HTTP/2 is a major revision to the HTTP network protocol that introduces a new method for framing and transporting data between clients and servers. It’s a binary protocol. It enables many new features focused on decreasing latency and increasing throughput. The first gain is the use of HPACK to compress headers. Another useful feature is connection multiplexing which allows us to use a single TCP connection for multiple parallel non-blocking requests. Additionally, instead of the traditional request-response semantics of HTTP, the communication pipe is bidirectional. A server using HTTP/2 can push multiple responses to a client without waiting for the client to request those resources. Kinesis’s SubscribeToShard API takes advantage of this server push feature to receive new records and makes use of another HTTP/2 feature called flow control. Kinesis pushes data to the consumer and keeps track of the number of bytes that have been unacknowledged. The client acknowledges bytes received by sending
WINDOW_UPDATE frames to the server. If the client can’t handle the rate of data, then Kinesis will pause the flow of data until a new
WINDOW_UPDATE frame is received or until the 5 minute subscription expires.

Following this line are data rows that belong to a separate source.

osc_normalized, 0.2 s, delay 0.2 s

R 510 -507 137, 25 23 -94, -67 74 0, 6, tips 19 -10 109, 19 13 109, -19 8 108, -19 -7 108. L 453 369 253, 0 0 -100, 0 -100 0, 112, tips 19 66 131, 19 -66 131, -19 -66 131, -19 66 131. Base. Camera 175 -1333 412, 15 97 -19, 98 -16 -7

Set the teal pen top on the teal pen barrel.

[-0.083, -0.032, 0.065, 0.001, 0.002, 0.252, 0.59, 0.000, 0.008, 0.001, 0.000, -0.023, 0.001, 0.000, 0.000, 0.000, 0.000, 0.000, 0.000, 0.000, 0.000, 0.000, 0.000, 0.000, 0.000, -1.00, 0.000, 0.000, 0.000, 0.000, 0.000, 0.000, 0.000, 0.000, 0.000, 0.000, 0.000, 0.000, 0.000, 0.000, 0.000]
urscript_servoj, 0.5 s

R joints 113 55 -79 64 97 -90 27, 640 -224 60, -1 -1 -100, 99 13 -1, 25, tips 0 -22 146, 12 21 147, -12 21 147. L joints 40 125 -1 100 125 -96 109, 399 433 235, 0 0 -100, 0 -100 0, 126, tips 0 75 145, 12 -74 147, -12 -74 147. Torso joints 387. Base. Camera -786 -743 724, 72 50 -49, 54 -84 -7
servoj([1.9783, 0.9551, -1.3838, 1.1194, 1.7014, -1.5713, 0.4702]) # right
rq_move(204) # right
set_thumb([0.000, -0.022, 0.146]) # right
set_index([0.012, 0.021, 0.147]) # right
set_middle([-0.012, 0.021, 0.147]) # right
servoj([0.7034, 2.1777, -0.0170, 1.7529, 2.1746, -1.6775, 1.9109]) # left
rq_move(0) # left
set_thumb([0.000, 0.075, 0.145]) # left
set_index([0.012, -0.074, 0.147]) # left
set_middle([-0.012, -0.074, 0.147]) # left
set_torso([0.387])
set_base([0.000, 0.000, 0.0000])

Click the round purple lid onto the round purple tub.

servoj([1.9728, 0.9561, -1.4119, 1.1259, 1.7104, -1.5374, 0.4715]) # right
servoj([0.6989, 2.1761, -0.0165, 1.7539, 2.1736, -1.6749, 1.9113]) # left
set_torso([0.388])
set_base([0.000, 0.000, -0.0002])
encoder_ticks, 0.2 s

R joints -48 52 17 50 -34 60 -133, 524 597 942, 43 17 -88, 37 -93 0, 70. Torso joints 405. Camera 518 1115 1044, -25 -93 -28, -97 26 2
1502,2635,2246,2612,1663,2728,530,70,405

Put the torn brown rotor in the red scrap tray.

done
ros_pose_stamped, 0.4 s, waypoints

Now that we have a grasp on SubscribeToShard and HTTP/2 let’s cover how we use this to take advantage of enhanced fan-out!
Using Enhanced Fan-out
The easiest way to make use of enhanced fan-out is to use the updated Kinesis Client Library 2.0 (KCL). KCL will automatically register itself as a consumer of the stream. Then KCL will enumerate the shards and subscribe to them using the new SubscribeToShard API. It will also continuously call SubscribeToShard whenever the underlying connections are terminated. Under the hood, KCL handles checkpointing and state management of a distributed app with a Amazon DynamoDB table it creates in your AWS account. You can see an example of this in the documentation.
The general process for using enhanced fan-out is:
- Call RegisterStreamConsumer and provide the StreamARN and ConsumerName (commonly the application name). Save the ConsumerARN returned by this API call. As soon as the consumer is registered, enhanced fan-out is enabled and billing for consumer-shard-hours begins.
- Enumerate stream shards and call SubscribeToShard on each of them with the ConsumerARN returned by RegisterStreamConsumer. This establishes an HTTP/2 connection, and KDS will push SubscribeToShardEvents to the listening client. These connections are terminated by KDS every 5 minutes, so the client will need to call SubscribeToShard again if you want to continue receiving events. Bytes pushed to the client using enhanced fan-out are billed under enhanced fan-out data retrieval rates.
- Finally, remember to call DeregisterStreamConsumer when you’re no longer using the consumer since it does have an associated cost.
You can see some example code walking through this process in the documentation.
You can view Amazon CloudWatch metrics and manage consumer applications in the console, including deregistering them.
Enhanced fan-out and the new HTTP/2 SubscribeToShard API are both available now in all regions for new streams and existing streams. There’s a lot more information than what I’ve covered in this blog post in the documentation. There is a per-stream limit of 5 consumer applications (e.g., 5 different KCL applications) reading from all shards but this can be increased with a support ticket. I’m excited to see customers take advantage of these new features to reduce the complexity of managing multiple stream consumers and to increase the speed and parallelism of their real-time applications.